Duplicative Claims and Uncertainty
Defendant asserts
that the first, second, third, seventh, eighth, ninth, and eleventh causes of
action are impermissibly duplicative and uncertain.
As a preliminary matter, there is a split of authority as to whether a
demurrer can be properly sustained for certain causes of action being
duplicative of other causes of action. (Compare
Palm Springs
Villas II Homeowners Assn., Inc. v. Parth (2016) 248 Cal.App.4th 268, 290 [demurrer properly
sustained on ground that cause of action was duplicative] with Blickman Turkus, LP v. MF
Downtown Sunnyvale, LLC
(2008) 162 Cal.App.4th 858, 890 [that a cause of action is duplicative “is not
a ground on which a demurrer may be sustained”].)

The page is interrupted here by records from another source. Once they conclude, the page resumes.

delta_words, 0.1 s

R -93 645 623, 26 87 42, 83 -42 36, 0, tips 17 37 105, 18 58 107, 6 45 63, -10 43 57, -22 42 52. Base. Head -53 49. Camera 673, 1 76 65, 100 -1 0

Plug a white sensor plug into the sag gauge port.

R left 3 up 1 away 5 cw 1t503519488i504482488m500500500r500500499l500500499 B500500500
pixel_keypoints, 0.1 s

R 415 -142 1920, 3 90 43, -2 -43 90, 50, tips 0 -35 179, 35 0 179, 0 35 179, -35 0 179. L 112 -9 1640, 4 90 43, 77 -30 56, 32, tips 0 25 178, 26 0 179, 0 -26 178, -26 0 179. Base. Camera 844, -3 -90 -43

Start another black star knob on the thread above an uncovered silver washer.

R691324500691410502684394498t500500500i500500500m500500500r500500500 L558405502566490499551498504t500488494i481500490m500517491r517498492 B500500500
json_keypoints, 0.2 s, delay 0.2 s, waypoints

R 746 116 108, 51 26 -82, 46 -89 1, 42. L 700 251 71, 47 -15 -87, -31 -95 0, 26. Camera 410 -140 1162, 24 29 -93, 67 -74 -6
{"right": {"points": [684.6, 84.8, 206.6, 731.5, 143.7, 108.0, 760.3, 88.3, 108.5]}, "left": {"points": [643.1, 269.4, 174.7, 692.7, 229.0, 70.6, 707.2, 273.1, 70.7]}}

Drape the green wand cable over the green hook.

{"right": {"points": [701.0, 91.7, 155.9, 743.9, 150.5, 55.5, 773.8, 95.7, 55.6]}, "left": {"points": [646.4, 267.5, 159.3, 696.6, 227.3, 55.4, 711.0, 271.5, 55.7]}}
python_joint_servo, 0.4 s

A special demurrer for uncertainty, Code of Civil Procedure section 430.10(f),
is disfavored and will only be sustained where the pleading is so bad that
defendant cannot reasonably respond—i.e., cannot reasonably determine what
issues must be admitted or denied, or what counts or claims are directed
against him/her. (Khoury v. Maly’s of
Calif., Inc. (1993) 14 Cal.App.4th 612, 616.) Moreover, even if the pleading is somewhat
vague, “ambiguities can be clarified under modern discovery procedures.” (Ibid.)
Here, given the split of authority as to whether demurrers can be
sustained on duplicity, the Court finds the reasoning in Palm Springs Villas
II Homeowners Assn., Inc. more compelling and
supported by more published authority. There
is no authority permitting pleadings that “add[]
nothing to the complaint by way of fact or theory of recovery.” (Rodrigues v. Campbell Industries (1978)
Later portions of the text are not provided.